What I use: FVCOM 4.4.6; IDE Pycharm
Root Causes:
-
Temperature/salinity data failed to pass correctly due to incorrect nodes variable naming
-
Even when passed successfully, sigma-coordinate (siglev siglay) issues prevented proper data reading
Implemented Fixes:
I modified the nodes variable and added code to read ’node_variables‘ with (time, siglay, node) dimensional structure.
1. Required Variables The oil spill model's requested_variables requires these four variables: ['x_sea_water_velocity', 'y_sea_water_velocity', 'sea_water_temperature', 'sea_water_salinity']
2.Unstructured Grid Data Issue For unstructured grids, temperature (sea_water_temperature) and salinity (sea_water_salinity) are stored as node variables.
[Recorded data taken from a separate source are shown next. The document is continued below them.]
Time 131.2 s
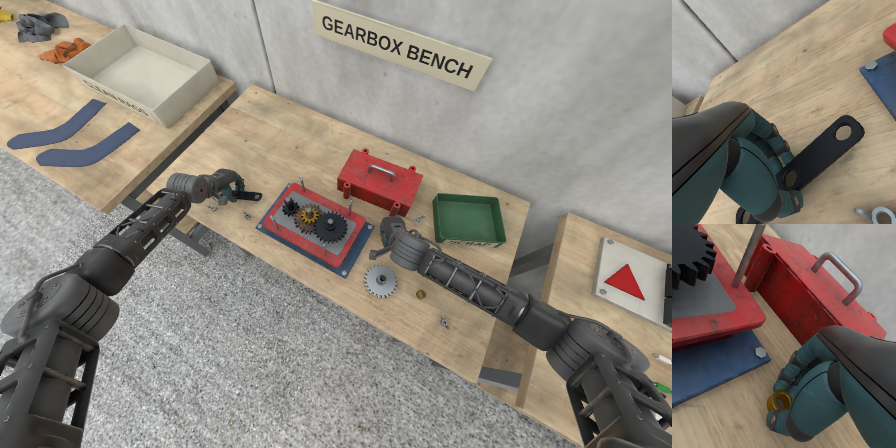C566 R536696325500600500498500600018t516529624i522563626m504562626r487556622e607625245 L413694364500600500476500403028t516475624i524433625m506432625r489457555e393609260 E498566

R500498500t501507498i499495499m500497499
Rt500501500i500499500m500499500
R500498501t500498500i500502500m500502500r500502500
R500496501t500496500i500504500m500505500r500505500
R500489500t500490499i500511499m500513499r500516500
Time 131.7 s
The original code failed to read these because: These variables use siglay (sigma layers) rather than siglev (sigma levels) for vertical coordinates
3.Implemented Solution Added siglay support to enable proper reading of these variables. Below is the netCDF structure from my data same as AkvaplanNiva_sample_lonlat_fixed.nc:
float32 temp(time, siglay, node)
long_name: temperature
standard_name: sea_water_temperature
units: degrees_C
grid: fvcom_grid
coordinates: time siglay lat lon
type: data
mesh: fvcom_mesh
location: node
unlimited dimensions: time
current shape = (24, 34, 152842)
float32 salinity(time, siglay, node)
long_name: salinity
standard_name: sea_water_salinity
units: 1e-3
grid: fvcom_grid
coordinates: time siglay lat lon
type: data
mesh: fvcom_mesh
location: node
Here are my modified
a. changed the standard_name in nodes variable, we can noticed the standard_name in temp and Salinity are standard_name: sea_water_temperature, standard_name: sea_water_salinity.
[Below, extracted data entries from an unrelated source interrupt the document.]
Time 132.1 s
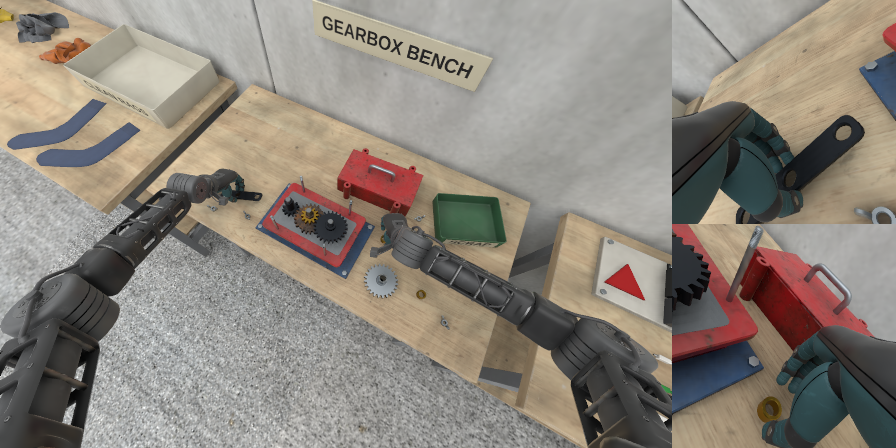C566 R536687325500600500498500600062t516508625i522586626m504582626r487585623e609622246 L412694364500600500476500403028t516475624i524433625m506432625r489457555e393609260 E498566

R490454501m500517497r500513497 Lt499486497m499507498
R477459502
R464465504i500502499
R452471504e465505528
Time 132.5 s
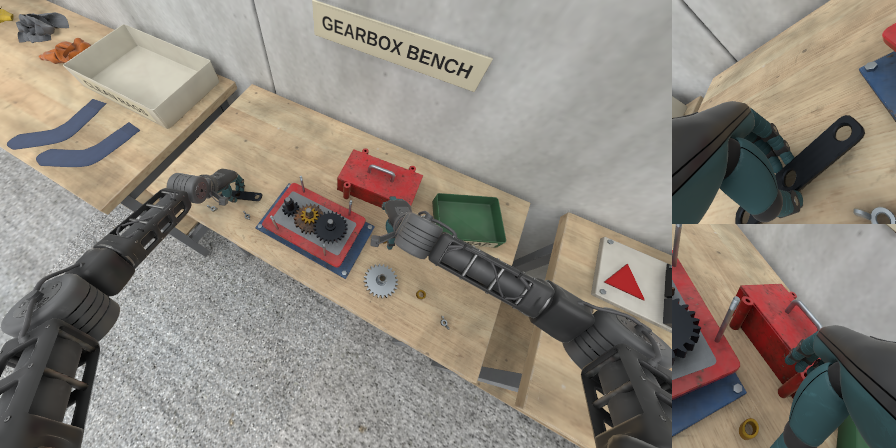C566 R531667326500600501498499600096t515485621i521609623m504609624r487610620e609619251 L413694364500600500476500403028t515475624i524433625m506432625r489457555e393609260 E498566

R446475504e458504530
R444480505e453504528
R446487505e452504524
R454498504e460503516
Without this fix, the code will raise exceptions"missing variables requested" because the len(node_variables) is Null.
node_variables = [
#---changed by cyao -----
# 'salinity',
# 'temperature',
'sea_water_salinity',
'sea_water_temperature',
#--------END-----------
'sea_floor_depth_below_sea_level',
'sea_floor_depth_below_geoid',
'sea_surface_height_above_geoid',
]
b. added the parts to read nodes Variables with (time, siglay, node) dimension. I added the codes below in this part.
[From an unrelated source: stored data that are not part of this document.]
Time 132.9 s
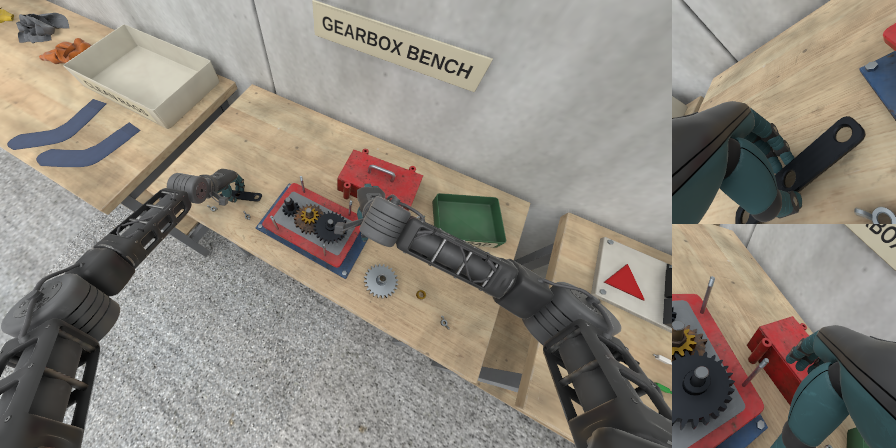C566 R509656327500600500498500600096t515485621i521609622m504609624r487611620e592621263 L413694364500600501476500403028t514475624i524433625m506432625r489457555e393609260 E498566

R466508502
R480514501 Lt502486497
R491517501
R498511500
# ----- added by cyao 0418 2025-----------
elif 'siglay' in dvar.dimensions:
sigma_ind = self.__nearest_face_sigma__(dvar, nodes, z)
assert len(sigma_ind) == len(z)
# Reading the smallest profile slice covering the actual data
block = dvar[indx_nearest,
slice(sigma_ind.min(),
sigma_ind.max() + 1),
slice(nodes.min(),
nodes.max() + 1)]
# Picking the nearest value
variables[var] = block[sigma_ind - sigma_ind.min(),
nodes - nodes.min()]
# -----------END ------------------------------------
C. Modified the part about h_center The data I obtained is from FVCOM_4.4.6, and the output variables don't include 'h_center'. This issue has been reported by other in https://github.com/OpenDrift/opendrift/issues/1385.
I took a straightforward approach—I modified reader_netCDF_CF_unstructured by directly calculating the water depth at the triangular mesh elements as the average of the depths at the three nodes.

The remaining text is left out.